На улице нанимаю ползущий мимо фиакр с полусонным кучером, который сразу просыпается от моего окрика и чуть не роняет бич, похожий на цирковой шамберьер.
Полицейское управление находится там же, где и пятьдесят лет назад, – на углу Больших бульваров, в двадцати минутах езды. Сейчас здесь тихо и пусто. Охранник придирчиво проверяет пропуск, выписанный мне еще месяц назад.
Бойль сам встречает меня у дверей своего кабинета – уже поздно, и секретарша давно ушла, а дежурный адъютант что-то записывает у телефона.
– Признаюсь, я не удивлен вашим появлением, советник, – улыбаясь, говорит Бойль. – Мне уже доложили о происшедшем в «Аполло».
– Я просил это сделать немедленно.
– Убийство произошло на ваших глазах?
– Да.
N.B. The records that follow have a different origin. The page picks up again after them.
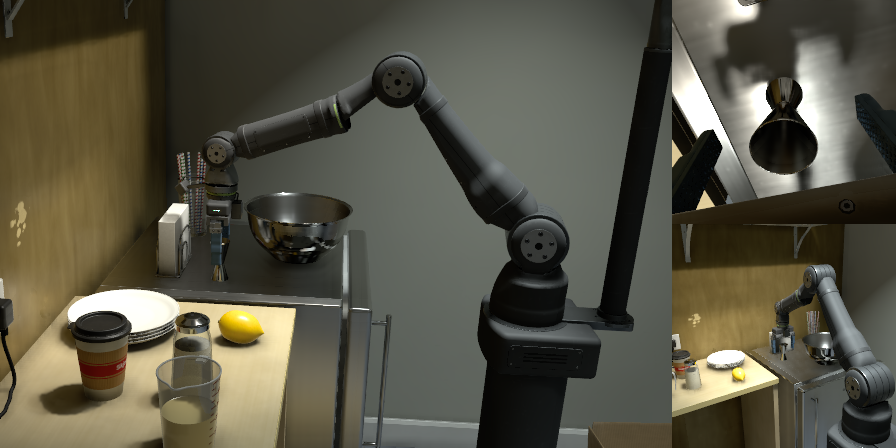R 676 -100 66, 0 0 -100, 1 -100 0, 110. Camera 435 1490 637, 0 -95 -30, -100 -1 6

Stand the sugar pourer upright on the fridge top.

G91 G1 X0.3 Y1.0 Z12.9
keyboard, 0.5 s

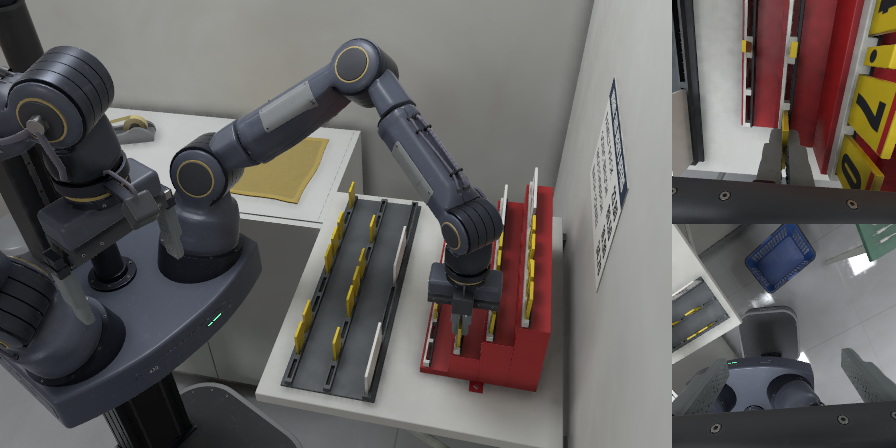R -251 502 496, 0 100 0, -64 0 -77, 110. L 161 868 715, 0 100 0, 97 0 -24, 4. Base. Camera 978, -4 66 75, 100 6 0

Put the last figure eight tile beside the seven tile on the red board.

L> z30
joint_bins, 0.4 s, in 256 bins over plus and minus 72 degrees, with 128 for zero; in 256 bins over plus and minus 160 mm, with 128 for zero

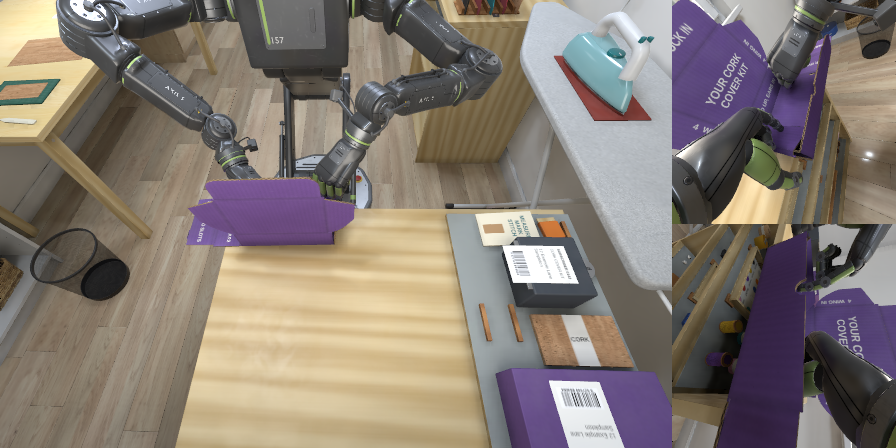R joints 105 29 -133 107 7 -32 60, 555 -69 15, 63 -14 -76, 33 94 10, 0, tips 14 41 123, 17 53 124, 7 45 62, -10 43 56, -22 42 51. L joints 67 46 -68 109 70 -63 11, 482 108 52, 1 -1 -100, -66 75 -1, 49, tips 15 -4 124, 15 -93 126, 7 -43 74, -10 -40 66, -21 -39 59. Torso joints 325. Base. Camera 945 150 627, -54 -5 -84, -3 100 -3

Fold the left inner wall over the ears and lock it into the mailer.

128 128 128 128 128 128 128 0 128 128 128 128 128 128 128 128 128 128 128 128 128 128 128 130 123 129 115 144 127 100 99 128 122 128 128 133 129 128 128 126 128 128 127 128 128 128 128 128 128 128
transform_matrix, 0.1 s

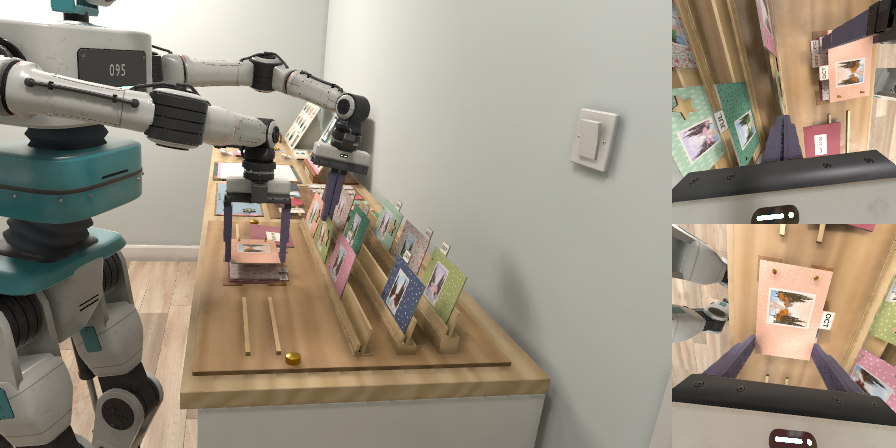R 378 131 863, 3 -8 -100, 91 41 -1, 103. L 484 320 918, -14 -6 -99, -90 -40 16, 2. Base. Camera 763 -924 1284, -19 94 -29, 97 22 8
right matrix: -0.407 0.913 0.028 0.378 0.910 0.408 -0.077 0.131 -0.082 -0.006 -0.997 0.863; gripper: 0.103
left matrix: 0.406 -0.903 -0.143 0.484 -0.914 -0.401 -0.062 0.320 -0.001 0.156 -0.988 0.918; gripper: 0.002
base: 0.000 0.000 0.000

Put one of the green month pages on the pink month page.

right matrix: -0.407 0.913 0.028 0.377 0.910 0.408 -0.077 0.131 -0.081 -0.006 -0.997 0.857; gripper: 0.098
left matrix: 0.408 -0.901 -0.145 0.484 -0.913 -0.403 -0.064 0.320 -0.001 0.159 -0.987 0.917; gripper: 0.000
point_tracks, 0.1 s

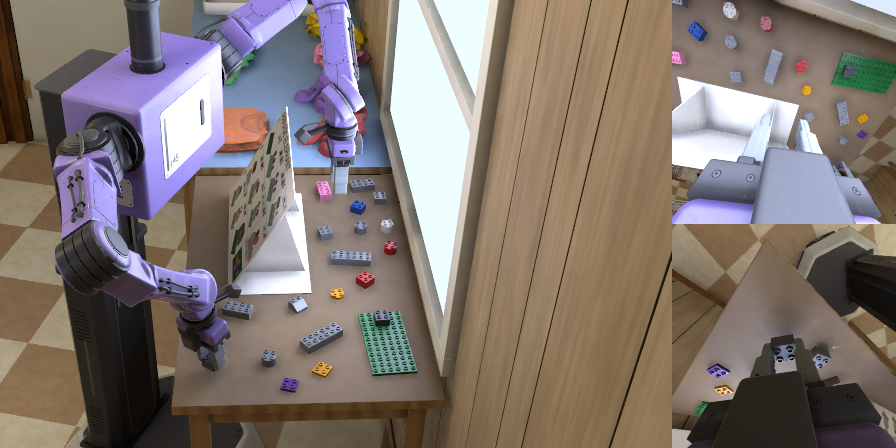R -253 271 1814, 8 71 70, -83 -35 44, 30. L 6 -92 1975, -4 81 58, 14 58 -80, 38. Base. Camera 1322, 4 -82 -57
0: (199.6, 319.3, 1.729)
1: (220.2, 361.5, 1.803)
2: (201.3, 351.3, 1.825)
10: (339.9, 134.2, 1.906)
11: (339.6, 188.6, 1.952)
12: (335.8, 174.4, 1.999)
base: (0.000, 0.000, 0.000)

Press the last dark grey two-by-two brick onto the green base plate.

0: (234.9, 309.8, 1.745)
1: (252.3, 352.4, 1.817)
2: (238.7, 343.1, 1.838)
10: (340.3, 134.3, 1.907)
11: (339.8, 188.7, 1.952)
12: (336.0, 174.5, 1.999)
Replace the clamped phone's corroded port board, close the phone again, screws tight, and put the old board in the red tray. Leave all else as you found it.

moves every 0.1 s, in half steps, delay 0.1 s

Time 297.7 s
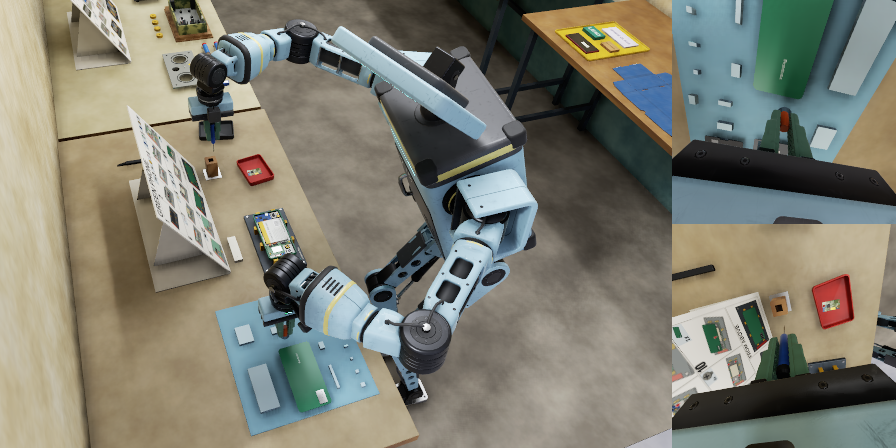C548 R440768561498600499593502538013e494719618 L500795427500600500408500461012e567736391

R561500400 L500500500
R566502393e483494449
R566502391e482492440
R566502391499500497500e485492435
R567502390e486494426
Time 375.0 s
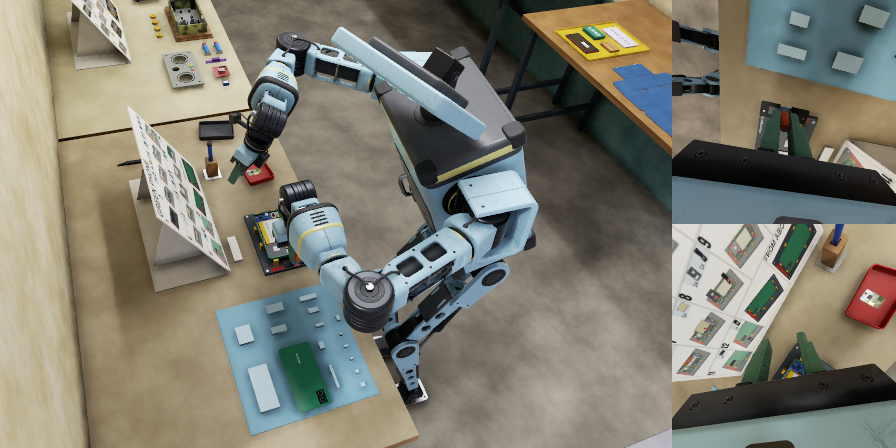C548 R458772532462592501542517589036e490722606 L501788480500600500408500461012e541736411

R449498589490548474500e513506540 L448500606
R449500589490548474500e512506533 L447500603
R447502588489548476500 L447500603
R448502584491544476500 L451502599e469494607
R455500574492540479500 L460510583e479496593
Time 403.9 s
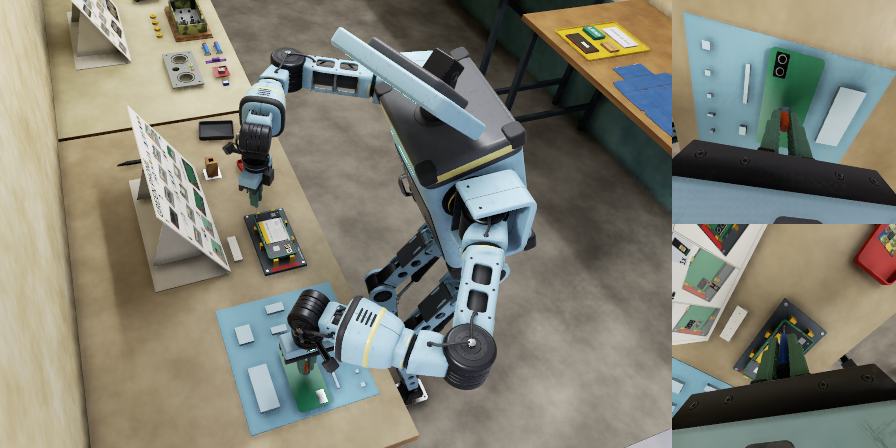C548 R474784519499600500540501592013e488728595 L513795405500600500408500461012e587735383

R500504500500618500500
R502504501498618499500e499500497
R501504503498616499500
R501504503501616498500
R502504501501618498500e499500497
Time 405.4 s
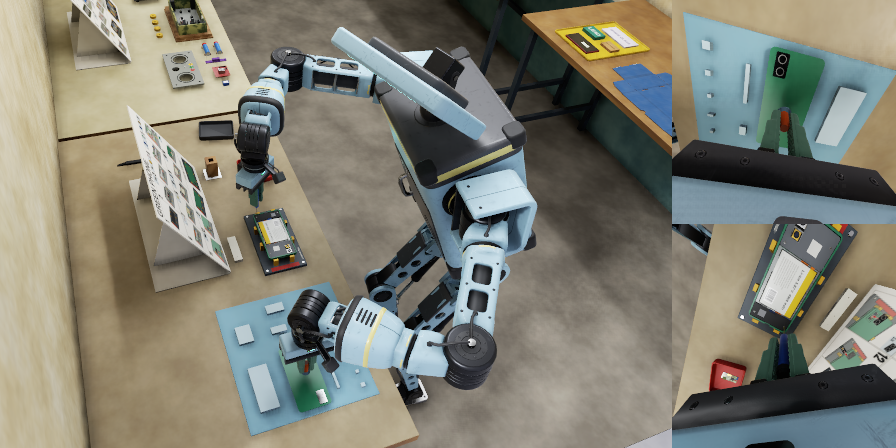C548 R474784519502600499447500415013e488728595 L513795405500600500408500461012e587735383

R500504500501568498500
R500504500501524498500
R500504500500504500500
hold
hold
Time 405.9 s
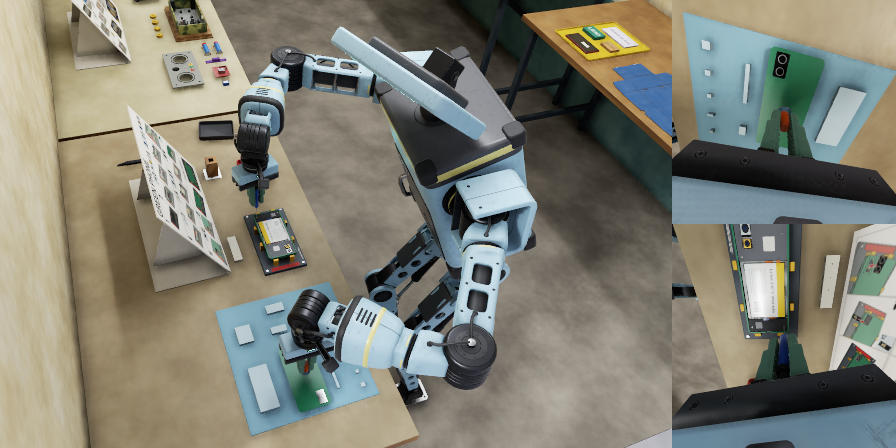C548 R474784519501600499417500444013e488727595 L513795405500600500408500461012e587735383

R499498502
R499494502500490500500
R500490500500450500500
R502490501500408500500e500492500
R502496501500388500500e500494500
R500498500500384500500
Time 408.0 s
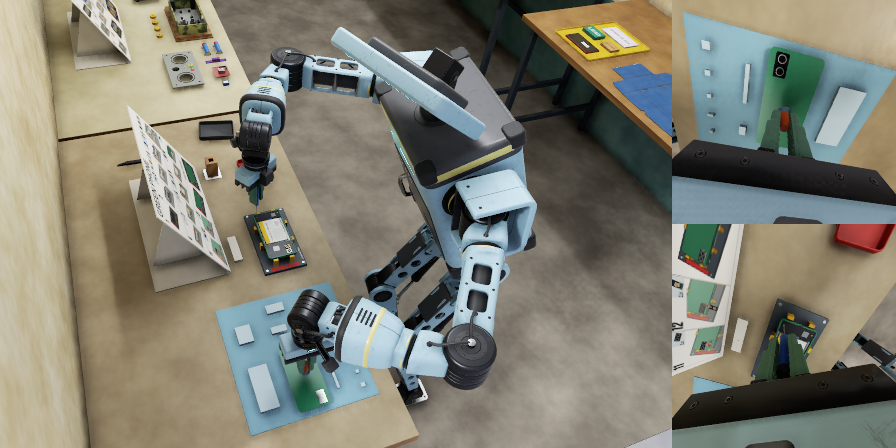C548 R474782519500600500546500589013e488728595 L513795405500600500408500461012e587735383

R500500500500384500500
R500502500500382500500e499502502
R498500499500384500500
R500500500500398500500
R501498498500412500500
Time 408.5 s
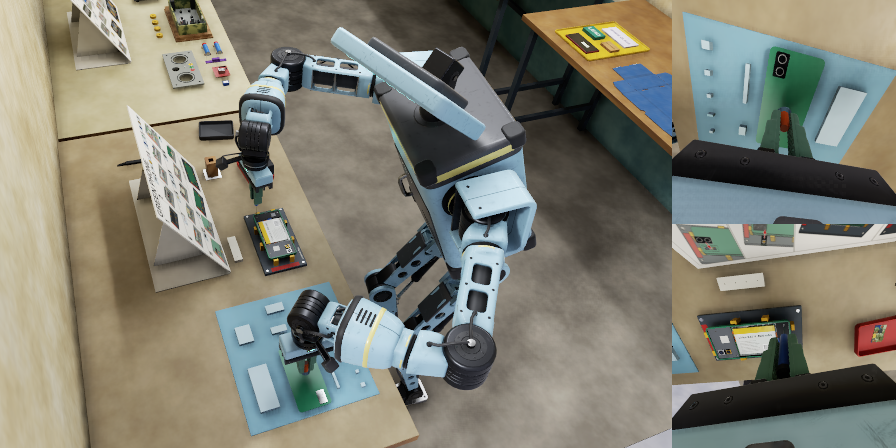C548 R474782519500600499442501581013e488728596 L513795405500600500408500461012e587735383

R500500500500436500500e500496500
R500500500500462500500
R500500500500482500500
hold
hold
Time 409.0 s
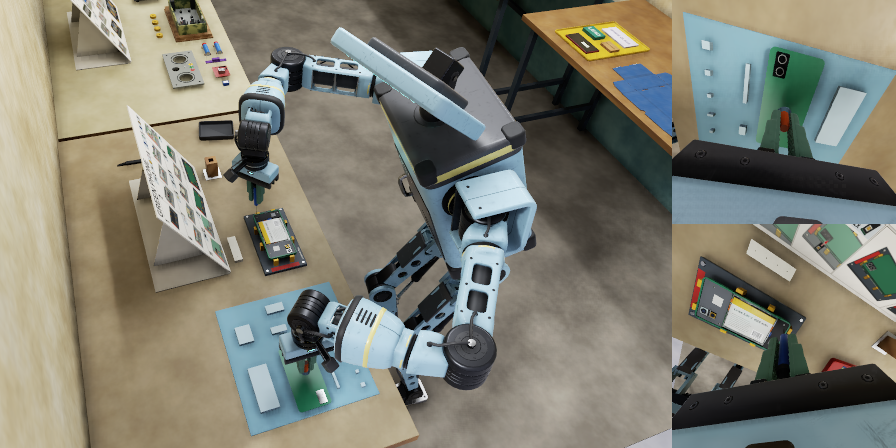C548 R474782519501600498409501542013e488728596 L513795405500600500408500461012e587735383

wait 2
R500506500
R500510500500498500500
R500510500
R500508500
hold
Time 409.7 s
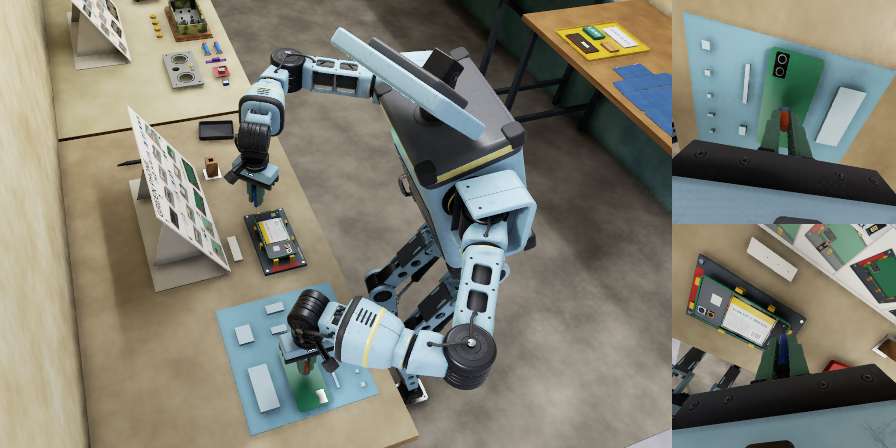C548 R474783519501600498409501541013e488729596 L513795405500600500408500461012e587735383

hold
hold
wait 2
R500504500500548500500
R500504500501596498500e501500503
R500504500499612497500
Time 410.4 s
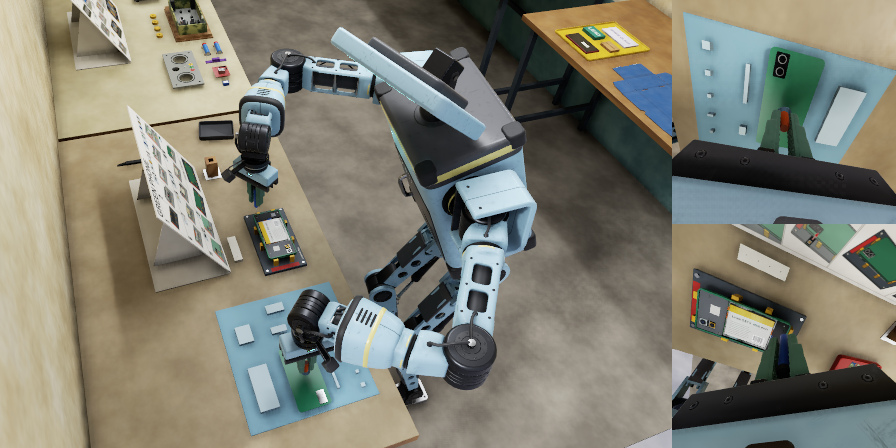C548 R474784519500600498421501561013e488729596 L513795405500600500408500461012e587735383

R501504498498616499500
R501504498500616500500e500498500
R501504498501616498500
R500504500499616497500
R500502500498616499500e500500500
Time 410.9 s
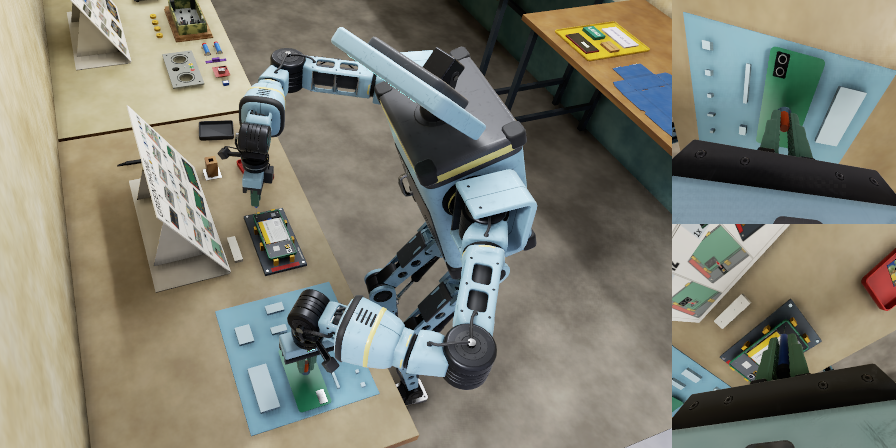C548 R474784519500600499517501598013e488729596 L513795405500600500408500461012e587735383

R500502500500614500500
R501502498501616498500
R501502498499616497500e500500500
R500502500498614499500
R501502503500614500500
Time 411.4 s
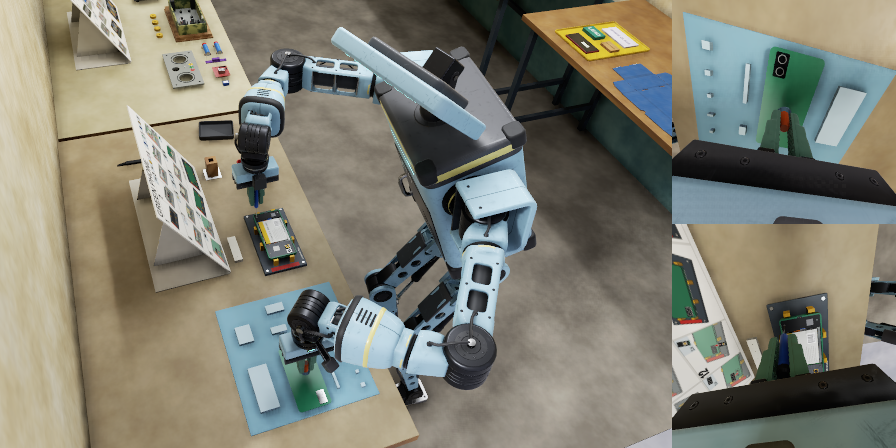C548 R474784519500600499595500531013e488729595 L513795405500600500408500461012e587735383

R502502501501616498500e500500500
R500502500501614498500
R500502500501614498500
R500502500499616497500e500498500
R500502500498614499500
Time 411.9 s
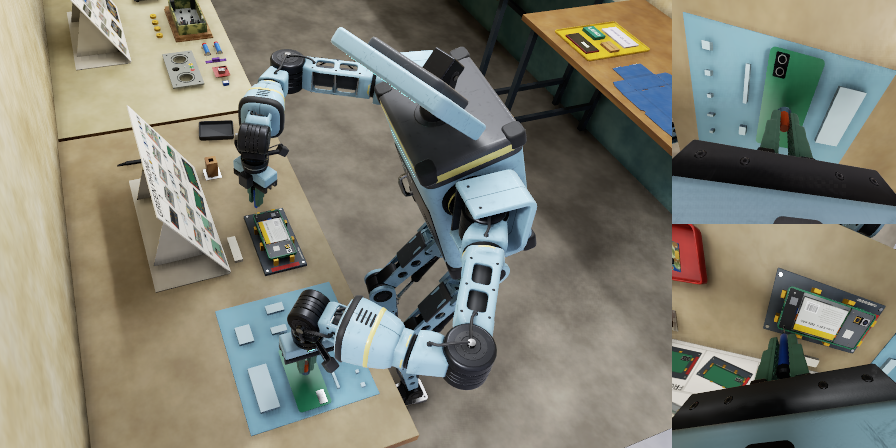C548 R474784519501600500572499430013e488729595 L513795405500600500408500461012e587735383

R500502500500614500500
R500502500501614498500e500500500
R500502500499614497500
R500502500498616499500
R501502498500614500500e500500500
И я был не один, а с моим знакомым, мистером Мартином.
– Кто этот Мартин?
– Журналист. Сотрудник одной из наших газет.
– «Брэд энд баттер» не наша газета, советник.
Значит, Бойль уже разузнал, с кем я находился в «Аполло». Но, не придавая этому значения, отвечаю:
– Я сказал в широком смысле. А частные мои связи довольно обширны. Иногда полезно получать сведения и в чужом лагере.
– Понимаю и не осуждаю. Но почему вы просили тотчас же информировать об этом меня? Достаточно было бы и кантональной полиции.
– Прочитайте завтра утренний выпуск «Джентльмена» и вы поймете. Какой вой там поднимется по этому поводу! Ведь убитый Бидо и его партнеры – «джентльменская» избирательная агентура.
– Но это не политическое убийство, Ано. «Джентльмен» нам его не припишет.
– А кому припишет его «Брэд энд баттер»? Мартин писать не будет, уверен. А вдруг выскажется кто-то другой?
– Спасибо вам за подсказку, советник. Что же требуется от меня?
– То, что потребуют от вас «Джентльмен» и другие газеты. Остановить бандитизм и задержать убийцу.
– Если б мы его знали!
– Мы знаем. Я и Мартин. Это Чек Пасква – личность, известная полиции всех кантонов. Наверняка у вас в картотеке есть его фото.
Бойль задумывается. Он все понял, но почему-то молчит. Я жду.
– Чек Пасква? – полувопросительно повторяет он. – Личность действительно хорошо нам известная. Вы с ним знакомы?